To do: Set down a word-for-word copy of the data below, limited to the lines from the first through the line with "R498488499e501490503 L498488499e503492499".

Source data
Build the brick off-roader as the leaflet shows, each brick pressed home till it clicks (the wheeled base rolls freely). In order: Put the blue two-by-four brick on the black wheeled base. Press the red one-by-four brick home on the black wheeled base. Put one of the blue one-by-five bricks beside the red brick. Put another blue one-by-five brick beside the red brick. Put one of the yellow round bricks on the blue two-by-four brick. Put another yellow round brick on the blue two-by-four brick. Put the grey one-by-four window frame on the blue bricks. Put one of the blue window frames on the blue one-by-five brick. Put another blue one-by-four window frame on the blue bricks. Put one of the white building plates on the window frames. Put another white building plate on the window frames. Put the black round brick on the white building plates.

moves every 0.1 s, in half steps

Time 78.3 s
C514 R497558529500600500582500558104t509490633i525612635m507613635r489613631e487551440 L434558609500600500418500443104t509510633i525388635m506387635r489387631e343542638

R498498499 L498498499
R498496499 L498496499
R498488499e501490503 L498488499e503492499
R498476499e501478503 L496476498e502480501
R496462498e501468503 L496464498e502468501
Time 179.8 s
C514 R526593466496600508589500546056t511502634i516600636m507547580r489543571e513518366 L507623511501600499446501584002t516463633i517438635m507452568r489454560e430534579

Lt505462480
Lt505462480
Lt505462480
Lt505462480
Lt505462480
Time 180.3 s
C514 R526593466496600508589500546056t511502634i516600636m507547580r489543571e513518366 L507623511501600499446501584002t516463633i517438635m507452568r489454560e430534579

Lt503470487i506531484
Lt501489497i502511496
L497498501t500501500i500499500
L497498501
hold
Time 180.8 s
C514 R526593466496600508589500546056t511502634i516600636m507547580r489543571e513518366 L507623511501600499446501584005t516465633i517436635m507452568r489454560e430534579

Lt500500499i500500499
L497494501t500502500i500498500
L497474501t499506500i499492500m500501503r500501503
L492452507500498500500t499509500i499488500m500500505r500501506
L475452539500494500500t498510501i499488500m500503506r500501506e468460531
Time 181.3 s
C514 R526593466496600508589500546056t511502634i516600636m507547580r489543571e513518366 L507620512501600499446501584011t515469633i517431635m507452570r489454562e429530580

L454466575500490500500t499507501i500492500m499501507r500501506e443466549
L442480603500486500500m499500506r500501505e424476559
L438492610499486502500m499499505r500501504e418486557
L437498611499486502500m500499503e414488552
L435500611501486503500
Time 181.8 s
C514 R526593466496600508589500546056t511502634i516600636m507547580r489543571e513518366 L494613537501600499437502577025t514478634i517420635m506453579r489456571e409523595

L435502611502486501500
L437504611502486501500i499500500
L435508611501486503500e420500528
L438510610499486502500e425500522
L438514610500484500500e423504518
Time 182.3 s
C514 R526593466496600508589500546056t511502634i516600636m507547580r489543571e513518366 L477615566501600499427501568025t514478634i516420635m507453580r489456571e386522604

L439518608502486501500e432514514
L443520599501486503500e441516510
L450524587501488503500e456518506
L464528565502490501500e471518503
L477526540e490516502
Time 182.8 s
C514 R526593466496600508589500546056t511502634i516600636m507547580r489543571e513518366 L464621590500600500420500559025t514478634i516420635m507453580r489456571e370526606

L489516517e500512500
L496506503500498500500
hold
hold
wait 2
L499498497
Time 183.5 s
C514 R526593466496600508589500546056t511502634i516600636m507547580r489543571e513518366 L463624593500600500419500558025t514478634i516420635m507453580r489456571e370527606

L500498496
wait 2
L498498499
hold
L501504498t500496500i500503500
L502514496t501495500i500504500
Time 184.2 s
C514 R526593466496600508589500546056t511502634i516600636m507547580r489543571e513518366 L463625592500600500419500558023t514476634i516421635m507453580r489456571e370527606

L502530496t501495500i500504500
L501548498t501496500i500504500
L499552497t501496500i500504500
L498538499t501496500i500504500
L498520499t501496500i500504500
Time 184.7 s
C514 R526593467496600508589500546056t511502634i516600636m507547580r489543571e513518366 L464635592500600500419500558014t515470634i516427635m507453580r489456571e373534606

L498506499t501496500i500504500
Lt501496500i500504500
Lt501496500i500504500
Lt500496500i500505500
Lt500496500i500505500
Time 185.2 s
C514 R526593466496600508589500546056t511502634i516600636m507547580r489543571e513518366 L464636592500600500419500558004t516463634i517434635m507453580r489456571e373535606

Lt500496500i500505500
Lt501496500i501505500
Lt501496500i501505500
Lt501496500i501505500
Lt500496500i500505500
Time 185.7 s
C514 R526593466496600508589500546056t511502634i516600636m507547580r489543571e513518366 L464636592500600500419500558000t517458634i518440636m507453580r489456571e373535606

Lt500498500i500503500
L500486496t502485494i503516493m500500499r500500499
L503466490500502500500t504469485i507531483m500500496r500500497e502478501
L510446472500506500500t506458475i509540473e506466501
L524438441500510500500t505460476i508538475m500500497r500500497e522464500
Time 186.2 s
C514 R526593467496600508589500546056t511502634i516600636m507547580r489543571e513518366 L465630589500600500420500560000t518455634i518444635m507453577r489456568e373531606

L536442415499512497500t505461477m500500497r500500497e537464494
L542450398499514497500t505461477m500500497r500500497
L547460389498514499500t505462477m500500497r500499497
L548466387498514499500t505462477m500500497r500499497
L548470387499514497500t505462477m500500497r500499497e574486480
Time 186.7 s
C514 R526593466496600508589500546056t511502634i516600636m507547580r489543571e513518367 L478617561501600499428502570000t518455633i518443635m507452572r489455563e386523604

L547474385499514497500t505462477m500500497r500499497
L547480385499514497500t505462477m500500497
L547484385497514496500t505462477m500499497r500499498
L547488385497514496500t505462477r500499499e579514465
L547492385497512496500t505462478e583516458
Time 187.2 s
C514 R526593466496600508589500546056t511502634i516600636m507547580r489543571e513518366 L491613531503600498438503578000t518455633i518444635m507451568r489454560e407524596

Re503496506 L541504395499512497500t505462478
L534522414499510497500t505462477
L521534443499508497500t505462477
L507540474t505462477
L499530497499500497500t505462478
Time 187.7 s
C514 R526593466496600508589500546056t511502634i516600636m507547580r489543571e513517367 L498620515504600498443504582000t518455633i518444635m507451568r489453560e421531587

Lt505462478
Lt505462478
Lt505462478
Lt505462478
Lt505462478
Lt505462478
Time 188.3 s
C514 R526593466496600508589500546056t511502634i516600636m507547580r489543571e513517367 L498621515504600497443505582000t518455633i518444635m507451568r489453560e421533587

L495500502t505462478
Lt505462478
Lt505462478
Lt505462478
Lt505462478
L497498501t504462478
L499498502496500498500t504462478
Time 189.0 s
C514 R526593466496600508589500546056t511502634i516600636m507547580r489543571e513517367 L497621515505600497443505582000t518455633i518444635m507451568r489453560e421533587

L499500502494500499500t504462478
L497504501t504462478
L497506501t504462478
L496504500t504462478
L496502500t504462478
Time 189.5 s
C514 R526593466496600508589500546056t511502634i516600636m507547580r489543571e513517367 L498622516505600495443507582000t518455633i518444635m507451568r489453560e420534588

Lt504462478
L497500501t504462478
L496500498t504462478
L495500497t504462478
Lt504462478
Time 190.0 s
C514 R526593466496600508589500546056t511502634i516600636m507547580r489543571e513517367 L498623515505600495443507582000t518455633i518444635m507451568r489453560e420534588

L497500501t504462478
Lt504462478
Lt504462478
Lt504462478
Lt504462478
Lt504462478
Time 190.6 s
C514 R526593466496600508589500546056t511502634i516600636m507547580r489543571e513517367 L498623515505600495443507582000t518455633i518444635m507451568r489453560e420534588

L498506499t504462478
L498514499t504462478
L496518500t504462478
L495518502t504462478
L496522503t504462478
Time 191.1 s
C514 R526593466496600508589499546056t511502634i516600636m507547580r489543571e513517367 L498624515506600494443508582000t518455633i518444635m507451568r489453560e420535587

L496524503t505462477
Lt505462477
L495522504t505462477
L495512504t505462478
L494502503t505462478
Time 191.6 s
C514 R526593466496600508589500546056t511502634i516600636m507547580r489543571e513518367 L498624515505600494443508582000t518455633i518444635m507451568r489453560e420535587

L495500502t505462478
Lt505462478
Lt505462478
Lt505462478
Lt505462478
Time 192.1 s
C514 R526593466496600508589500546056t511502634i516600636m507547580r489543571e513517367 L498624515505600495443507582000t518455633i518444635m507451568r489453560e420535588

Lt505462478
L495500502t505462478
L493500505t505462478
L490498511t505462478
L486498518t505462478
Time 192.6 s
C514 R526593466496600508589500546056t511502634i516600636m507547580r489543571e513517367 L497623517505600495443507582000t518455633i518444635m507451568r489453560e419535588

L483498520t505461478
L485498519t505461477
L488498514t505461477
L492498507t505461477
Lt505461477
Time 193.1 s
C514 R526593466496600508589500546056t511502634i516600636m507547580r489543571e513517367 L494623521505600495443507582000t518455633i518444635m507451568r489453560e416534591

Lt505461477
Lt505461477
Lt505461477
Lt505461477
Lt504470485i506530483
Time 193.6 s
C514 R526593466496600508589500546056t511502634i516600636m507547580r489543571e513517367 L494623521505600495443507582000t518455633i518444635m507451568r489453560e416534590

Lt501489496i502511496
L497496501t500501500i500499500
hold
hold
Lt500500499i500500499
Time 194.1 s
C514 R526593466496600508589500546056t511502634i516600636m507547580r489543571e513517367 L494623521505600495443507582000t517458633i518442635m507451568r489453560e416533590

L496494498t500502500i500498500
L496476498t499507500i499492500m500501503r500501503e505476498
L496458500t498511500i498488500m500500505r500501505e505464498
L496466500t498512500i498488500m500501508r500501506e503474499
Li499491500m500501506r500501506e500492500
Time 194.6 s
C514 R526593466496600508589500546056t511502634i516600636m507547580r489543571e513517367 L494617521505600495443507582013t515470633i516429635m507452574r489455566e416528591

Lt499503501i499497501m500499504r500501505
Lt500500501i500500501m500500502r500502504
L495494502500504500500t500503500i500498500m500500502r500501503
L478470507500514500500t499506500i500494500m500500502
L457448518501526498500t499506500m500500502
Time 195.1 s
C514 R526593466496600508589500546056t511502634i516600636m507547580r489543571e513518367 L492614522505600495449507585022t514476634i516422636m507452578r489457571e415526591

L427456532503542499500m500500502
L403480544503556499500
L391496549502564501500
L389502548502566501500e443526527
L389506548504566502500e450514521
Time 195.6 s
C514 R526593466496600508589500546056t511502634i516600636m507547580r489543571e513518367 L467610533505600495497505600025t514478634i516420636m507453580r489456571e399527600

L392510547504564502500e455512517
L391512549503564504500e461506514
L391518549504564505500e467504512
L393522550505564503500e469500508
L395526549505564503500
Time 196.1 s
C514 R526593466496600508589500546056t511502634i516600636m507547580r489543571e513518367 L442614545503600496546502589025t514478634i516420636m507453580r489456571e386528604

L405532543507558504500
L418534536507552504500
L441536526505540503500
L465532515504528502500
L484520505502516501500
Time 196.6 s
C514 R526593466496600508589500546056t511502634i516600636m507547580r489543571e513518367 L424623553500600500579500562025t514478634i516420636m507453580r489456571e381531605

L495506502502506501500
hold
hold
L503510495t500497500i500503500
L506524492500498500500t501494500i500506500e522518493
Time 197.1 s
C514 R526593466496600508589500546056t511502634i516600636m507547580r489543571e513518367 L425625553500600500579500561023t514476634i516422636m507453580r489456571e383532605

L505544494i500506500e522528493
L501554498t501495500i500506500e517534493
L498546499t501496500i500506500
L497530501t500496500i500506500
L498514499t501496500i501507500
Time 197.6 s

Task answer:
Build the brick off-roader as the leaflet shows, each brick pressed home till it clicks (the wheeled base rolls freely). In order: Put the blue two-by-four brick on the black wheeled base. Press the red one-by-four brick home on the black wheeled base. Put one of the blue one-by-five bricks beside the red brick. Put another blue one-by-five brick beside the red brick. Put one of the yellow round bricks on the blue two-by-four brick. Put another yellow round brick on the blue two-by-four brick. Put the grey one-by-four window frame on the blue bricks. Put one of the blue window frames on the blue one-by-five brick. Put another blue one-by-four window frame on the blue bricks. Put one of the white building plates on the window frames. Put another white building plate on the window frames. Put the black round brick on the white building plates.

moves every 0.1 s, in half steps

Time 78.3 s
C514 R497558529500600500582500558104t509490633i525612635m507613635r489613631e487551440 L434558609500600500418500443104t509510633i525388635m506387635r489387631e343542638

R498498499 L498498499
R498496499 L498496499
R498488499e501490503 L498488499e503492499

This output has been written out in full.